Fin décembre 2023, une vidéo circule. Celle d’un cycliste qui se fait agresser par un automobiliste à Etterbeek. L’automobiliste, coincé derrière le cycliste, claxonne ce dernier pour d’abord le doubler avant de s’arrêter brusquement de manière à lui barrer la route et de l’insulter. De telles scènes ne sont malheureusement pas des incidents isolés. Il faut toutefois reconnaitre que le cycliste peut être tout autant source de frustration pour l’automobiliste que l’inverse. A qui la faute ? Aux cyclistes ? Aux automobilistes ? Plutôt que de se blâmer réciproquement, il faut convenir que la source de ces frustrations mutuelles est une infrastructure routière inadaptée aux besoins de ses utilisateurs.

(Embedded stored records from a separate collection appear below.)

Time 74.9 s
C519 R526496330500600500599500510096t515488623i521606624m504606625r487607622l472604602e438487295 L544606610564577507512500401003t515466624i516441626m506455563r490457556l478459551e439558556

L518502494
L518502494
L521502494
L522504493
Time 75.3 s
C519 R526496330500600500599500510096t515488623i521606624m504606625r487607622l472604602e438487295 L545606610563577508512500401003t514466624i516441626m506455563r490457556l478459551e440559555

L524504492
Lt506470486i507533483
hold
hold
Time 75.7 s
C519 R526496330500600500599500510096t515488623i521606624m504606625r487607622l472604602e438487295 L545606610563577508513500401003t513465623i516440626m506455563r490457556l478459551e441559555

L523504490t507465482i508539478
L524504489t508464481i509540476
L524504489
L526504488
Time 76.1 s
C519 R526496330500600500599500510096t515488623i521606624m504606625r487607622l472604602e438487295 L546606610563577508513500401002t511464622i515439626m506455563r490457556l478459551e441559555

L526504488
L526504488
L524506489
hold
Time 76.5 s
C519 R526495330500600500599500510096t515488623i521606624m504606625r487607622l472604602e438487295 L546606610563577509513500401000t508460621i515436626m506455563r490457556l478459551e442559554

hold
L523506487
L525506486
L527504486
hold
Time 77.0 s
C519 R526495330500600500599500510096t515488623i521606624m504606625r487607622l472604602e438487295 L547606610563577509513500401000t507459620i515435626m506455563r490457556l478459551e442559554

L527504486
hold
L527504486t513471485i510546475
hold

L’exemple-type sont les voies cyclables qui ne consistent qu’en quelques lignes dessinées à l’extrême droite sur une route restée telle quelle. Généralement, lorsqu’une voiture roule sur la route en question, la piste cyclable disparait plus ou moins dans son entièreté : cycliste frustré. A défaut d’infrastructure adéquate, ce cycliste frustré essaye de se frayer un chemin entre les voitures : automobilistes énervés. Au bout du compte, la tension augmente alors que la conduite des utilisateurs se détériore. Le résultat : un climat social abîmé et un danger permanent pour les usagers.

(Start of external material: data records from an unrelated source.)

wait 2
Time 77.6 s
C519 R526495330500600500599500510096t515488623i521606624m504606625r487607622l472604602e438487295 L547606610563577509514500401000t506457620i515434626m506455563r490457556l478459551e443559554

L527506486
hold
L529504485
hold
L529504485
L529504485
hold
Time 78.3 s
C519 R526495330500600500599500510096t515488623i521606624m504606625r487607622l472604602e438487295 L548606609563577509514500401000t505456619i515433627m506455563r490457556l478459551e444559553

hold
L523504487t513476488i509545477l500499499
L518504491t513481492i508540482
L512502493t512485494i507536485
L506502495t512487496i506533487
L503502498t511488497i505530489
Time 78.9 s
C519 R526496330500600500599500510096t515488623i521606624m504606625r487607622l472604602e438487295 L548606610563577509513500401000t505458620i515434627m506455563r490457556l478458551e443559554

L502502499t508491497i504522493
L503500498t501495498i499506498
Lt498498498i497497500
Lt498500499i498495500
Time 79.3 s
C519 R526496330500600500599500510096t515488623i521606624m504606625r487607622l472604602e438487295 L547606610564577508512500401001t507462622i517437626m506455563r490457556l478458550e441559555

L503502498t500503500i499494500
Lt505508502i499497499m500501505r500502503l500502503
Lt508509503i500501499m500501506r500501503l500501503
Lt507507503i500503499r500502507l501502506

Ayant vécu deux mois à Copenhague, j’ai fait l’expérience du scénario opposé. Leur solution : des voies cyclables clairement distinctes des routes, qui génère une conduite cycliste beaucoup plus organisée. Par exemple, le cycliste qui ralentit lève la main pour annoncer sa manœuvre à ceux qui le suivent. Ou encore le cycliste qui doit atteindre une destination à l’autre bout de la route ne croise pas celle-ci à l’endroit qui l’arrange le mieux. Il doit continuer de rouler jusqu’au premier point où il peut opérer un demi-tour pour ensuite pédaler en sens inverse et enfin – moyennant un petit détour – arriver à sa destination sans risquer de gêner d’autres conducteurs. Ce ne sont là que des exemples.

L’idée sous-jacente est qu’une infrastructure adaptée améliore la manière dont les utilisateurs utilisent cette infrastructure. Une infrastructure adaptée aux besoins des utilisateurs crée un cercle vertueux tandis qu’une infrastructure inadaptée crée un cercle vicieux. Sortons donc du cercle vicieux actuel. Deux solutions s’imposent : adapter l’infrastructure d’abord, ensuite modifier les règles applicables aux différents utilisateurs de cette infrastructure.

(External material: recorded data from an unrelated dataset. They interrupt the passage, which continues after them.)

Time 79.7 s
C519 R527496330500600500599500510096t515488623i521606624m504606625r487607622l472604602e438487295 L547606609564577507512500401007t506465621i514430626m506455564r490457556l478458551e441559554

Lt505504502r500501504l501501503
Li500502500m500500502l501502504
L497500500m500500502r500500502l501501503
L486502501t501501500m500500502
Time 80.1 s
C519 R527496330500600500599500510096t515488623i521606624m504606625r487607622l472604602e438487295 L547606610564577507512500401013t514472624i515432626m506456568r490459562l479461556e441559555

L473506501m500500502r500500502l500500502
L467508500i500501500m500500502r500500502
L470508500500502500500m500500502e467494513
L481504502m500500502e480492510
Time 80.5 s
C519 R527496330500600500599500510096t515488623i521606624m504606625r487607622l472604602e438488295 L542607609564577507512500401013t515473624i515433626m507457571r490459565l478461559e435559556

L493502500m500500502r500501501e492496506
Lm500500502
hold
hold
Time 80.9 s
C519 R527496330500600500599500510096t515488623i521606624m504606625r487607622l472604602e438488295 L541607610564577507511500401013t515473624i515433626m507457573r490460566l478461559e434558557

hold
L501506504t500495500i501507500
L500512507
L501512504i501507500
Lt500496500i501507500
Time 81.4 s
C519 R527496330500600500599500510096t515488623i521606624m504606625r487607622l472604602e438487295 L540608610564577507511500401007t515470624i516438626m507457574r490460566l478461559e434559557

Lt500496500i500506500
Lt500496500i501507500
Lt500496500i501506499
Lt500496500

Depuis la seconde guerre mondiale, le but principal de l’aménagement urbanistique a été de fluidifier la circulation de voitures. Ainsi, cyclistes et autres utilisateurs des voies publiques sont traités comme des phénomènes accidentels dans un espace publique dédié à la voiture. C’est un choix politique dont nous héritons aujourd’hui. Celui-ci n’est plus tenable, non seulement pour des raisons écologiques, mais aussi pour des raisons de sécurité et de bien être en ville (cf. carte blanche d’Henriette de Robiano). Il faut donc repenser l’infrastructure urbaine en mettant la mobilité douce au centre, quitte à parfois défavoriser les voitures. Les choix qui ont été fait pour assurer la coexistence des automobilistes et des cyclistes sur les mêmes voies s’avère inadéquat et dangereux à court et à long terme.

Autre constant : notre code de la route a été conçu pour la circulation de voitures. Ces règles ne sont pas toujours adaptées aux cyclistes (champ de vision, temps de réactions, etc.). Un cycliste est beaucoup plus exposé aux risques d’accidents graves qu’un automobiliste. Il doit respirer la fumée des pots d’échappements et braver le temps belge. Autant de raisons de le protéger et le favoriser davantage. Je ne suis pas expert en code de la route, mais il me semble que ce sont des considérations à prendre en compte pour une refonte de ce code.

Des villes tels que Copenhague, et des initiatives comme copenhagenize.eu, montrent l’exemple, en expliquant les bienfaits liés à la mobilité douce. Ce site propose par ailleurs des conseils en matière de transition urbaine vers des voies publiques plus adaptés aux cyclistes. C’est en agissant à la source du problème qu’on enclenchera le cercle vertueux que j’ai eu le bonheur de vivre à Copenhague, plutôt que le cercle vicieux que je vis en Belgique, et à Bruxelles tout particulièrement.